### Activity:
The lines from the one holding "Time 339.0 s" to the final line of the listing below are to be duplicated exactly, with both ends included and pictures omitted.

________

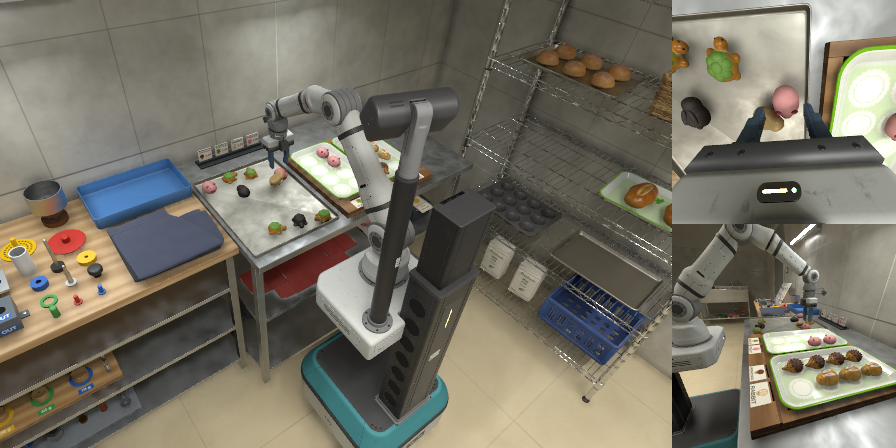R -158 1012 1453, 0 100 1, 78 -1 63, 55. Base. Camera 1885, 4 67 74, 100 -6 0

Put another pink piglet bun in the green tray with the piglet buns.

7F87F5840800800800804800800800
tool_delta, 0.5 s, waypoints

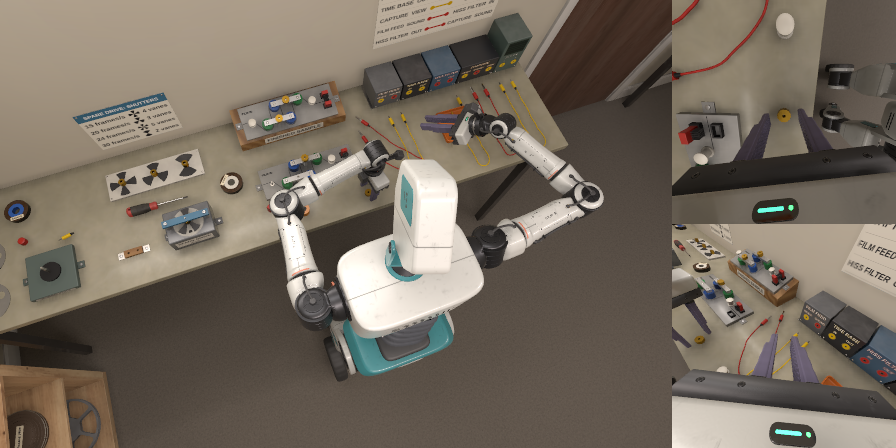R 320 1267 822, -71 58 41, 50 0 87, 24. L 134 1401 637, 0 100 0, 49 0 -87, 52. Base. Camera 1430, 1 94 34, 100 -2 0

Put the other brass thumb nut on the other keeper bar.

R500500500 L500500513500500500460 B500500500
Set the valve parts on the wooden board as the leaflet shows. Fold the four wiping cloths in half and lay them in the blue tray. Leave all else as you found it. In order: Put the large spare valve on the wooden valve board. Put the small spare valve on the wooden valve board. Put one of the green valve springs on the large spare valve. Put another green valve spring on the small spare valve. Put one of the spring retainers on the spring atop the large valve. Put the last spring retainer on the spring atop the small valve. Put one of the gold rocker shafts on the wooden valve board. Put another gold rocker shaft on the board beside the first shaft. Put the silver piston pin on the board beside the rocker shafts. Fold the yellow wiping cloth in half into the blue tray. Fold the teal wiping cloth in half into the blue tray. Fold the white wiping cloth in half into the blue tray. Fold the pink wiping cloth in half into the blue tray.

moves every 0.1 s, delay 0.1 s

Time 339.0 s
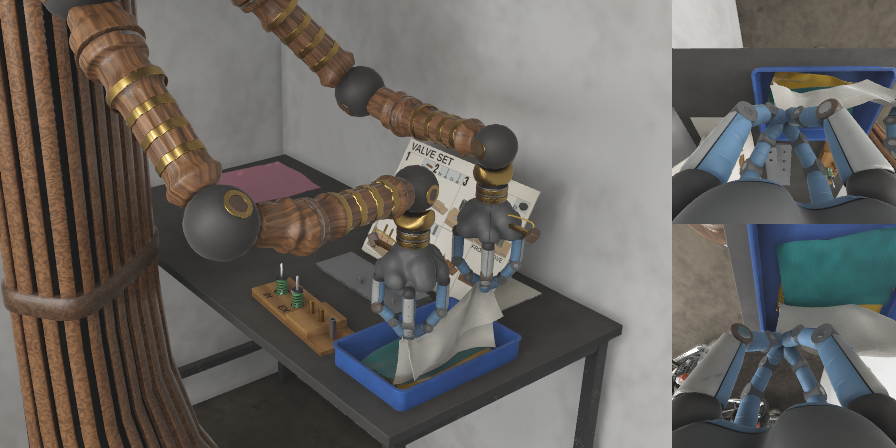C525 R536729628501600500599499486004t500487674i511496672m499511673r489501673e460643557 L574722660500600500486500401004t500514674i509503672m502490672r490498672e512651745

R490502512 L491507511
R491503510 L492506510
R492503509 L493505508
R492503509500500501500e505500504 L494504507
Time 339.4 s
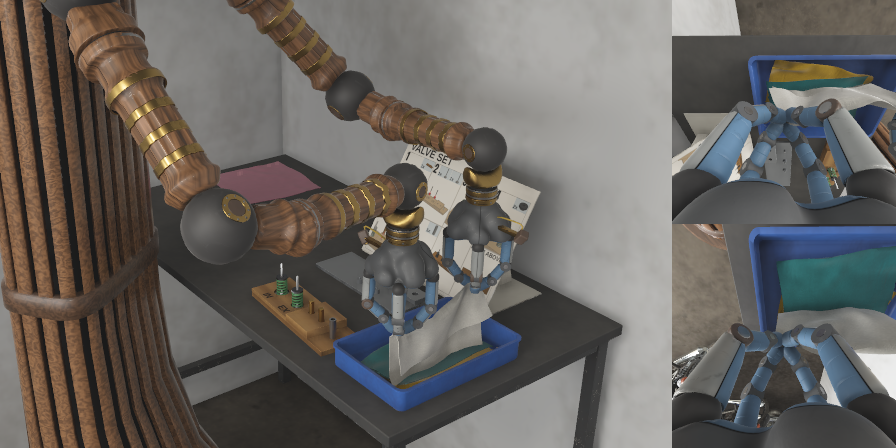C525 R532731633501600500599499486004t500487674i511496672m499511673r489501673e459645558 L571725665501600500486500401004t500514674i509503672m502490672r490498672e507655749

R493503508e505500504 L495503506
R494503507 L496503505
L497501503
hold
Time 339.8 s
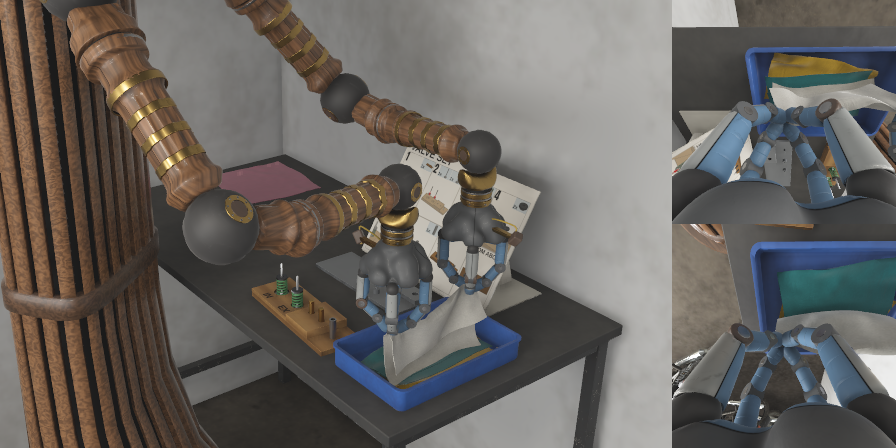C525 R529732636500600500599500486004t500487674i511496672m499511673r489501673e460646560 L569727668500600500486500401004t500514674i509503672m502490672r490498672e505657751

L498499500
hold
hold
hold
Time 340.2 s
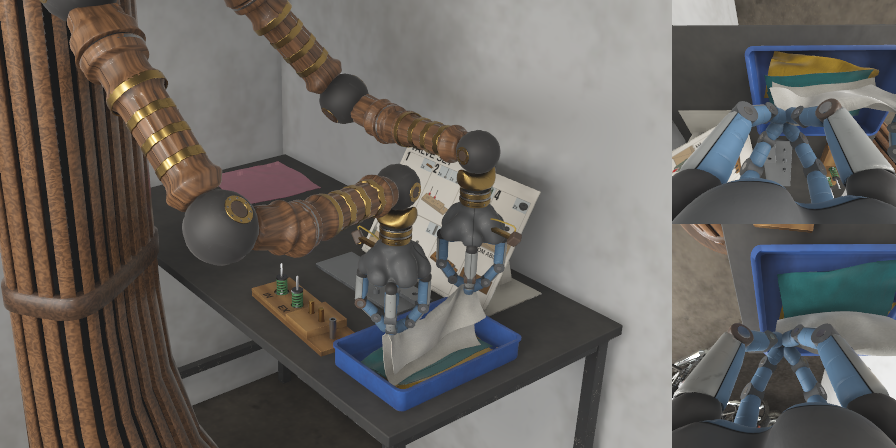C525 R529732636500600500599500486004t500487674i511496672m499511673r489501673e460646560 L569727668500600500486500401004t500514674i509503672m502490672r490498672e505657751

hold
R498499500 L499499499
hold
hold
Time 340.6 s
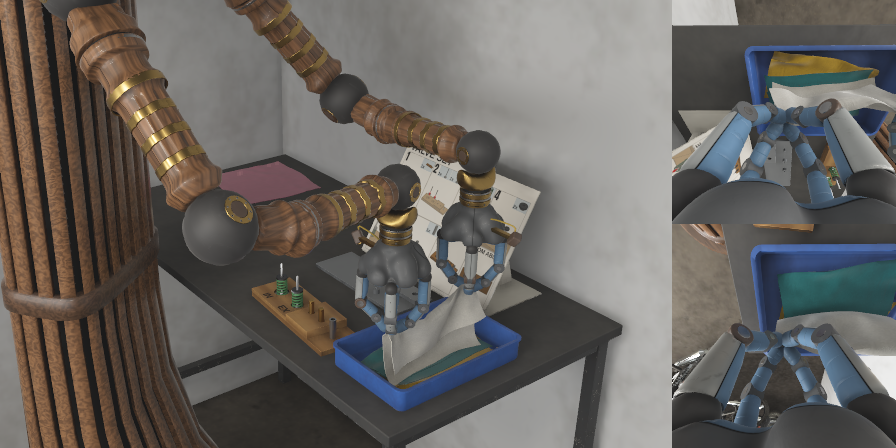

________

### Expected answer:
Time 339.0 s
C525 R536729628501600500599499486004t500487674i511496672m499511673r489501673e460643557 L574722660500600500486500401004t500514674i509503672m502490672r490498672e512651745

R490502512 L491507511
R491503510 L492506510
R492503509 L493505508
R492503509500500501500e505500504 L494504507
Time 339.4 s
C525 R532731633501600500599499486004t500487674i511496672m499511673r489501673e459645558 L571725665501600500486500401004t500514674i509503672m502490672r490498672e507655749

R493503508e505500504 L495503506
R494503507 L496503505
L497501503
hold
Time 339.8 s
C525 R529732636500600500599500486004t500487674i511496672m499511673r489501673e460646560 L569727668500600500486500401004t500514674i509503672m502490672r490498672e505657751

L498499500
hold
hold
hold
Time 340.2 s
C525 R529732636500600500599500486004t500487674i511496672m499511673r489501673e460646560 L569727668500600500486500401004t500514674i509503672m502490672r490498672e505657751

hold
R498499500 L499499499
hold
hold
Time 340.6 s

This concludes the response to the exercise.